Il sindaco e tutti i suoi non vogliono che passi l'idea di una
ostilità fra i due. Hanno ragione, perché a Renzi non conviene. Poi però
il messaggio che passa è un altro
Dello scambio di dichiarazioni e battute degli ultimi giorni fra
Renzi, Epifani, i renziani e i bersaniani, un solo aspetto sembra
veramente interessante: l’evidente preoccupazione del sindaco di Firenze
di non far passare l’idea che lui sarebbe un avversario di Enrico Letta
e un sabotatore del suo governo.
È come se Renzi si sia reso conto del principale pericolo che corre in questa fase. Il pericolo che dieci giorni fa su Europa
riassumevamo così: Renzi ovviamente spera in elezioni a strettissimo
giro, ma non può muoversi come demolitore delle larghe intese perché
nessuno può garantirgli che, in caso di caduta di Letta, si vada
automaticamente al voto anticipato. Per esempio tanti giocano per
maggioranze alternative, con M5S; poi c’è Napolitano, che non allenterà
la tutela sul governo; infine c’è la questione della riforma elettorale,
che si frappone invalicabile verso la convocazione delle elezioni.

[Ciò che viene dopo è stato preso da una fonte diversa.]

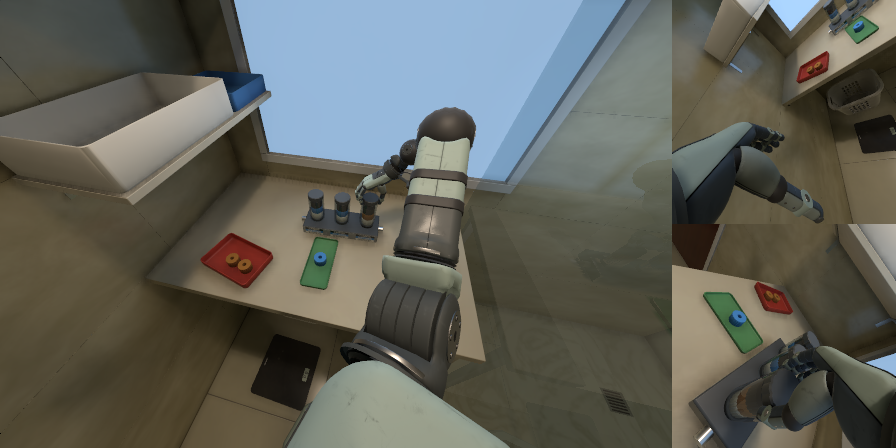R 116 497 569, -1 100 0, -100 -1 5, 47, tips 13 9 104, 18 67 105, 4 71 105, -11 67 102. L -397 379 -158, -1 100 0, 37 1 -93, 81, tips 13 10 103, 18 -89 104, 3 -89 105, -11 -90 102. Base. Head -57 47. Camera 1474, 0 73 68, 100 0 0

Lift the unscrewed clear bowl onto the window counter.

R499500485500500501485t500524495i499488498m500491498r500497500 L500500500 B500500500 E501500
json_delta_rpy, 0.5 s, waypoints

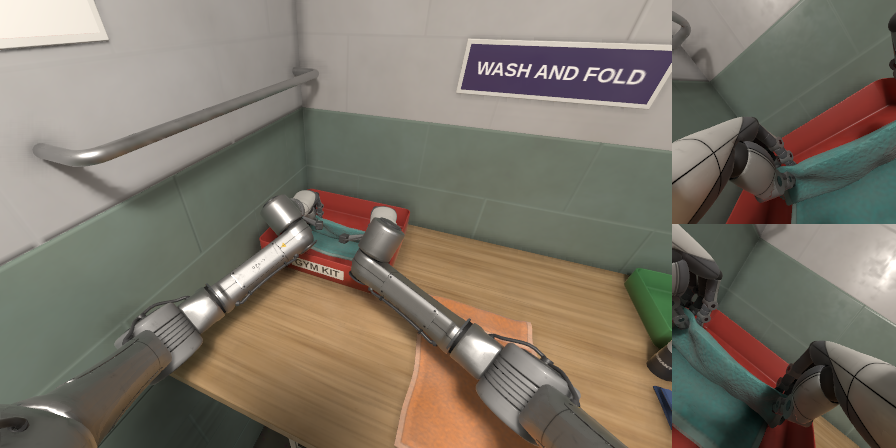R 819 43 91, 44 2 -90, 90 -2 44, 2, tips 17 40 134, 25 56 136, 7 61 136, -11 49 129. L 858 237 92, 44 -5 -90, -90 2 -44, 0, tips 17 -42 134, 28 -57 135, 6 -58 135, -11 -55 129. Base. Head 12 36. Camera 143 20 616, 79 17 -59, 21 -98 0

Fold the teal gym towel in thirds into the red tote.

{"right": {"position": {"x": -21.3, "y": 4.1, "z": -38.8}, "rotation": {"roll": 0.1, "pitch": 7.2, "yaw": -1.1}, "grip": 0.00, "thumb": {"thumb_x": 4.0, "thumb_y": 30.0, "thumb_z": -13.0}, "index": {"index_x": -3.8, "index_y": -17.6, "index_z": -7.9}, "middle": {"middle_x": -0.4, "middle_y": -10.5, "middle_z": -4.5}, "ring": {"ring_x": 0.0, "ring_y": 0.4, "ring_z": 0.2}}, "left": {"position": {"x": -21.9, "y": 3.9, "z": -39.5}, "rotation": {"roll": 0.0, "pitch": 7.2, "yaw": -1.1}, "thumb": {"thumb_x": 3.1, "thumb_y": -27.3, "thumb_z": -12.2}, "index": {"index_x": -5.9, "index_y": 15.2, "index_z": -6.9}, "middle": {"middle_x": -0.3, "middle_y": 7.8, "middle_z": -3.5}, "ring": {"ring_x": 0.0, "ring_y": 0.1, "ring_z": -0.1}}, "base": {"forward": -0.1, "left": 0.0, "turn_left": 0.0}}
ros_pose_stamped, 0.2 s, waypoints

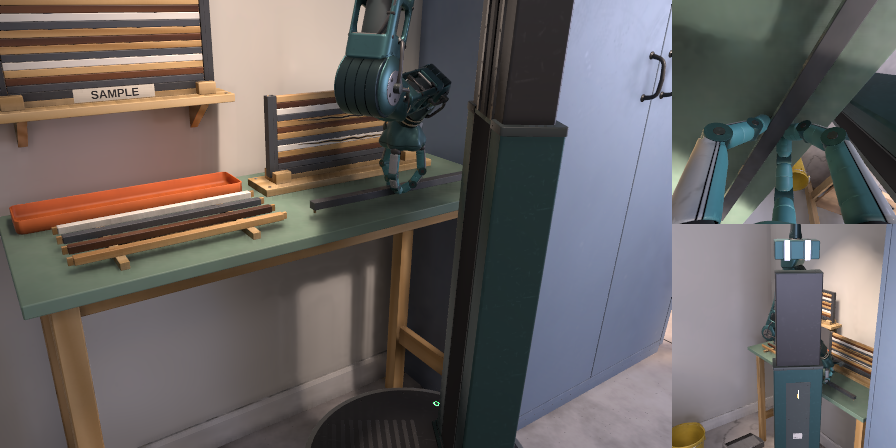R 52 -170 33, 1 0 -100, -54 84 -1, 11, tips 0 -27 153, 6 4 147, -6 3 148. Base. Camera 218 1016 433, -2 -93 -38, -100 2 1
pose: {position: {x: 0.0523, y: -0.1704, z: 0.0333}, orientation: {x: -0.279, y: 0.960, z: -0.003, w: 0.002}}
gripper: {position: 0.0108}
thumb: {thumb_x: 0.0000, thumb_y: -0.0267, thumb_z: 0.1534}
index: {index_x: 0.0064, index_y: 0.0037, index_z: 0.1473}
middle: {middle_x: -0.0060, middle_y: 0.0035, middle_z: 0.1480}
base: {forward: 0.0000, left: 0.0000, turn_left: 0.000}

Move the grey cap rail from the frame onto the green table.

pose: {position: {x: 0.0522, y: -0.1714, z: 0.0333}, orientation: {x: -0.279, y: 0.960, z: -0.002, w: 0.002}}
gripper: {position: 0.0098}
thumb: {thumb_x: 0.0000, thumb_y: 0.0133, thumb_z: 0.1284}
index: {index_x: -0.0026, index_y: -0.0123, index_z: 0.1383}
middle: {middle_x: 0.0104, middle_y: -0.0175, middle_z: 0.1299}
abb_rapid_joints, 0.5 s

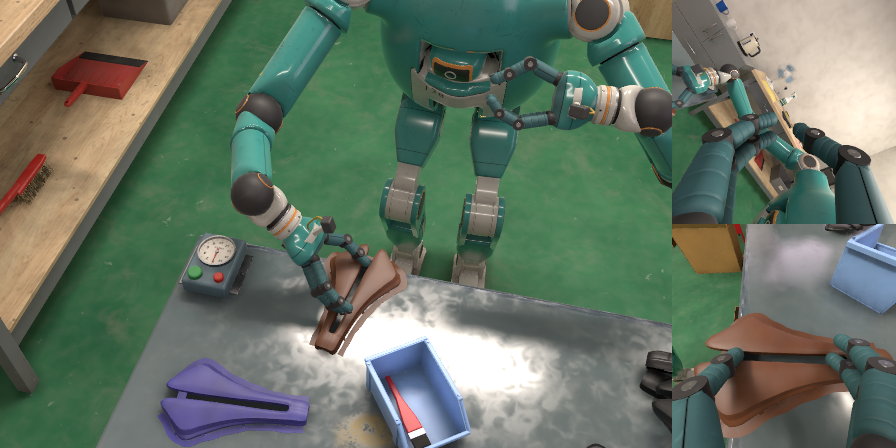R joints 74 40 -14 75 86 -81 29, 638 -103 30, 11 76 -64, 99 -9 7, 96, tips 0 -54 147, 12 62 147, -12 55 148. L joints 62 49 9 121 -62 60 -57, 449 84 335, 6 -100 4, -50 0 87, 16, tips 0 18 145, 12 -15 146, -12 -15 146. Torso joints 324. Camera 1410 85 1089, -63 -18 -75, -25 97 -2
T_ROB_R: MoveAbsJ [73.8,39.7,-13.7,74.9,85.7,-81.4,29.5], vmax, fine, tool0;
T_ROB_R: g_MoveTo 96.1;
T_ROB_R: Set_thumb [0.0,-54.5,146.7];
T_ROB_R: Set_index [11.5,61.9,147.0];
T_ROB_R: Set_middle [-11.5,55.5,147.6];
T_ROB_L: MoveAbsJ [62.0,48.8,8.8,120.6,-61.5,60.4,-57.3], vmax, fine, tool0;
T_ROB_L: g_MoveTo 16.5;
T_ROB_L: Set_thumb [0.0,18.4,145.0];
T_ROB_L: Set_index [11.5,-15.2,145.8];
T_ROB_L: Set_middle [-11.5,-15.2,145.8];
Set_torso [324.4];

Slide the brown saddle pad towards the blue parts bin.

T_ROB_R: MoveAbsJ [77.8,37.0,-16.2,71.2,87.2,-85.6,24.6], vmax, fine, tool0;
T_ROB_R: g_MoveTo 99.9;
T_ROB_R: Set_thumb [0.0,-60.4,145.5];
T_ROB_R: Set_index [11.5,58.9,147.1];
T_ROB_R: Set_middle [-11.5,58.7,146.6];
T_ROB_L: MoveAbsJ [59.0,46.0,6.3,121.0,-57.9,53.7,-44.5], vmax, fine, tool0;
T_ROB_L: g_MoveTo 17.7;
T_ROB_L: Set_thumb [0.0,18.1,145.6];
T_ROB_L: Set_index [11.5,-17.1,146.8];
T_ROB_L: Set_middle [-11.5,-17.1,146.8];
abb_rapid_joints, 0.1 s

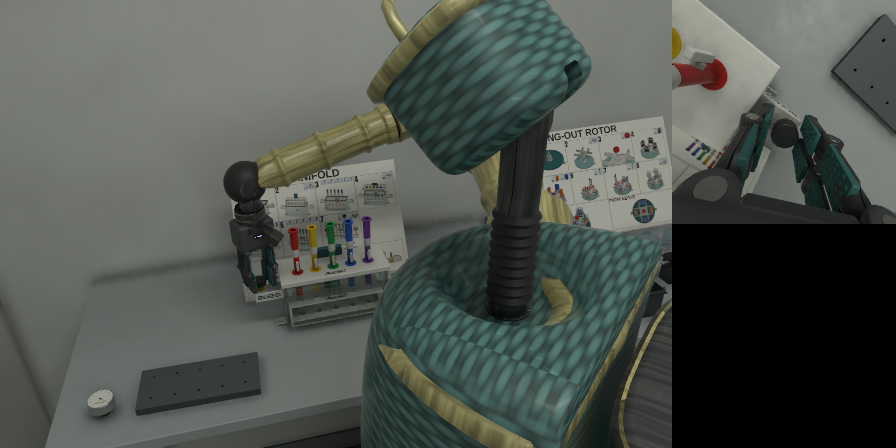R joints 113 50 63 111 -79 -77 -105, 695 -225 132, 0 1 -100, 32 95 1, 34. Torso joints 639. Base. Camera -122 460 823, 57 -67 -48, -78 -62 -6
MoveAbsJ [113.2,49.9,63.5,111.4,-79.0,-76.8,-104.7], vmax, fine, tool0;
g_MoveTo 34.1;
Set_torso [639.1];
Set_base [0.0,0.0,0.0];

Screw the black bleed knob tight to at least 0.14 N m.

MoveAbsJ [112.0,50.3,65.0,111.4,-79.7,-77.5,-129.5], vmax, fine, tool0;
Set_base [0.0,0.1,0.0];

Renzi vuole sbrogliare tutta questa complicata matassa facedo il
mestiere di segretario del Pd? Improbabile. D’altronde però non può
neanche, a questo punto, tirarsi indietro: rinunciare a correre alle
primarie sarebbe la certificazione di fragilità di leadership. Agli
occhi dell’opinione pubblica non sarebbe neanche sufficiente
prendersela, come schermo e come alibi, con i tristi tentativi che
effettivamente sono in corso da parte della residua nomenklatura bersaniana per limitare grazie al cambio delle regole congressuali non solo le chances
di Renzi di vincere le primarie, ma perfino il suo diritto (una volta
diventato eventualmente segretario) di contare su gruppi dirigenti
politicamente affini.
Per il sindaco rimane un solo schema possibile, quello appunto citato
dieci giorni fa: diventare leader del Pd senza rottura né con Letta né
col suo governo, ma semplicemente (e non è poco) come garante che il Pd
non si farà trovare impreparato da alcuna scossa degli equilibri delle
larghe intese. È la tesi che ora fanno correre i renziani: un Pd pronto e
competitivo che faccia passare a Berlusconi la voglia di avventure
elettorali è una garanzia di stabilità per Letta, non una fonte di
pericolo.
La tesi è corretta. In astratto. In pratica, l’incontenibile sindaco
non riesce a nascondere la fretta né a moderare il suo peculiare
antiberlusconismo, indispensabile a vincere le primarie. Sicché alla
fine il messaggio che passa, nonostante tutti gli sforzi, è l’opposto di
quello che razionalmente si vorrebbe trasmettere.